AI Newbie Village: Hugging Face

Explore the AI Newbie Village, a comprehensive guide to the Hugging Face platform.
Core content:
1. The development history and core value of the Hugging Face community center
2. Introduction and application of the three core libraries of Hugging Face
3. Practical examples of dataset loading and model use
Hugging Face
Hugging Face was first established in 2016 as a community center for NLP models. However, with the popularity of LLM, pre-trained models and related tools of mainstream LLM models can be found on this platform. In addition, the platform also provides a wealth of computer vision and audio-related models.
Hugging Face is often called the GitHub of AI models. Hugging Face has three core libraries: Transformer (used to encapsulate Transformer models to make them easier to use), Tokenizers (used to split text sentences into the smallest units that the model can understand), and Dataset (used to read external data).
The picture below is the homepage of Hugging Face. The main commonly used functions are the functions of the models and datasets marked in the picture.
Loading of data
Hugging Face's Datasets page has a rich collection of data sets, including text, audio, and images, and also provides an intuitive visualization page.
The way to use the data set is also very simple, useload_dataset
Just load the data set we need. If you want to use our custom data set, use the functionload_dataset
That's fine too.
from datasets import load_dataset
ds = load_dataset( "clapAI/MultiLingualSentiment" )

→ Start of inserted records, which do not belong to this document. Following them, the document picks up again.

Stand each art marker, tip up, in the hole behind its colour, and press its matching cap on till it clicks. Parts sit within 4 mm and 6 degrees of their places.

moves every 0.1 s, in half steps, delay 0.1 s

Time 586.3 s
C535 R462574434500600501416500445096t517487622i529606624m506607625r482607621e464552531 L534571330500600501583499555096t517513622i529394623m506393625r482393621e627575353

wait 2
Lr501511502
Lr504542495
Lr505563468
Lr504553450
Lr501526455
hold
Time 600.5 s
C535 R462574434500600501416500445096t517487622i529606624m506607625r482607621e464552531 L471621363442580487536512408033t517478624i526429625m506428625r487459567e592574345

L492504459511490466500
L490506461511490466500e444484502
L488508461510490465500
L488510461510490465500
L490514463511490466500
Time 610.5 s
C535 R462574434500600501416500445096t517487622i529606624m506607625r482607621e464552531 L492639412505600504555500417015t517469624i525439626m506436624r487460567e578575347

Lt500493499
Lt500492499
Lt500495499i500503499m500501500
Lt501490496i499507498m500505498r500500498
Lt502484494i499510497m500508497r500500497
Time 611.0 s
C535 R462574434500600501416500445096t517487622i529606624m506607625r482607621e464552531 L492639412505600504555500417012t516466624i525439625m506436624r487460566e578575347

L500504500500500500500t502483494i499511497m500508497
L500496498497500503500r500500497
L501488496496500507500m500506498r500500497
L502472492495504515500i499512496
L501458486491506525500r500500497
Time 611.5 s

from datasets import load_dataset
# Read in training data and test data
data_files = { "train" : "./day014/datas/train_data.json" , "test" : "./day014/datas/test_data.json" }
dataset = load_dataset( "json" , data_files = data_files)
print(dataset)
# View the first training data
print(dataset[ 'train' ][ 0 ])
Use of the model
Taking the task of text classification (sentiment analysis) as an example, we can use the function pipeline
You only need to specify the task name to call the model. The default model used is distilbert/distilbert-base-uncased-finetuned-sst-2-english. You can also specify a specific model through the parameter model.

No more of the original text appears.